Aus diesem Grund empfiehlt es sich, befallene Fische mikroskopisch zu untersuchen. Stark vergrößert lassen sich beide Krankheiten einfach unterscheiden.


Behandlung der Weißpünktchenkrankheit

Nur in der freischwimmenden Phase lässt sich Ichthyophthirius bekämpfen, eingenistet in der Schleimhaut von Fischen oder eingekapselt zur Teilung ist es gegen äußere Einwirkungen geschützt.

Medikamente gegen die Weißpünktchenkrankheit

Die sicherste Behandlung der Krankheit erfolgt durch ein spezielles Medikament, welches den Wirkstoff Malachitgrün enthält, der wirksam gegen die Schwärmer eingesetzt wird.
Da nur die freischwimmende Phase behandelbar ist, empfiehlt es sich, die Entwicklung des Parasiten zu beschleunigen. Dies lässt sich durch eine Temperaturerhöhung auf 30 °C erreichen.
Beachten Sie, dass solch hohe Temperaturen nicht für alle Fischarten geeignet sind.

Wichtig: Durch die hohe Temperatur sinkt der Sauerstoffgehalt im Wasser, während der Sauerstoffbedarf der Fische steigt. Eine ausreichende Belüftung ist daher extrem wichtig.

Weitere Infos dazu unter: Sauerstoffmangel im Aquarium.
Zudem benötigen die Fische bei hohen Temperaturen mehr Futter.

Aufsalzen gegen Weißpünktchenkrankheit?

Teilweise wird das Aufsalzen des gesamten Aquarienwassers mit speziellen Salzen empfohlen. Allerdings vertragen das nicht alle Aquarienbewohner, und das Salz lässt sich auch nach der Behandlung nur verdünnen, nicht gänzlich entfernen.

Daher wird von dieser experimentellen Methode abgeraten.


Weißpünktchenkrankheit vorbeugen

Ichthyophthirius ist ein Schwächeparasit, der bevorzugt geschwächte und gestresste Fische befällt.

Gute Haltungsbedingungen sind daher die beste Prophylaxe.
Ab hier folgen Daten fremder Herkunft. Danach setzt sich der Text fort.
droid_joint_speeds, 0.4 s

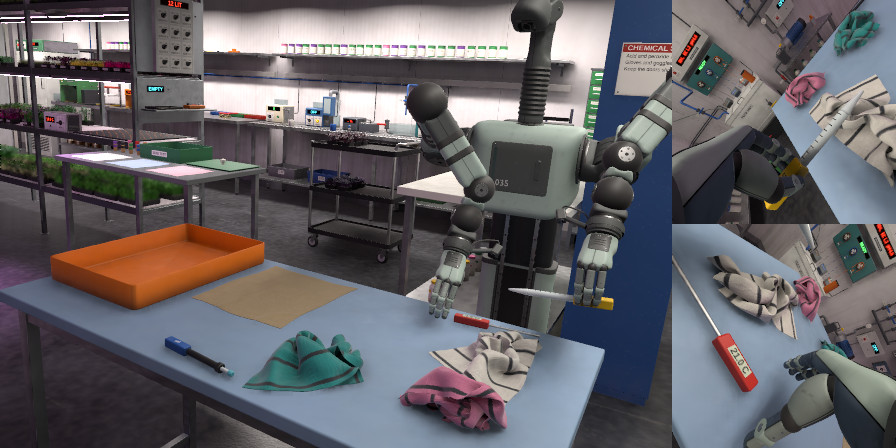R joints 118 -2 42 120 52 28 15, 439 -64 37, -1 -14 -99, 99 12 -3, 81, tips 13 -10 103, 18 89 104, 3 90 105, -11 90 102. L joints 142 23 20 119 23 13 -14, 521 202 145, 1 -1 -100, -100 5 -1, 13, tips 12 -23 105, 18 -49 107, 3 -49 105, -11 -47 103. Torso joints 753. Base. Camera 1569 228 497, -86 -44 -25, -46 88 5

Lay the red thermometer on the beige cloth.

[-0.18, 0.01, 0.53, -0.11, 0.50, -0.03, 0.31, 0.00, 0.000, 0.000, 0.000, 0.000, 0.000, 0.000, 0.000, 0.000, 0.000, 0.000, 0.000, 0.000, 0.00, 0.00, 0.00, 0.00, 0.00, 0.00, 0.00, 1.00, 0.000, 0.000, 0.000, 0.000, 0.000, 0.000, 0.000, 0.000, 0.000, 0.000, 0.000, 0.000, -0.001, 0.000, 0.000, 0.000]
Neuzugänge, eine größere Pflegemaßnahme, aber auch vernachlässigte Wasserparameter können zu einem Ausbruch der Krankheit führen.

Dabei sind häufig nicht die Neuankömmlinge die Überträger.

Einige Fischarten können den Parasiten permanent in ihren Kiemen tragen, ohne dass es zu einem Ausbruch kommt – ein starkes Immunsystem verhindert diesen. Kommt es dann allerdings zu einer Schwächung des Immunsystems bricht der Befall aus.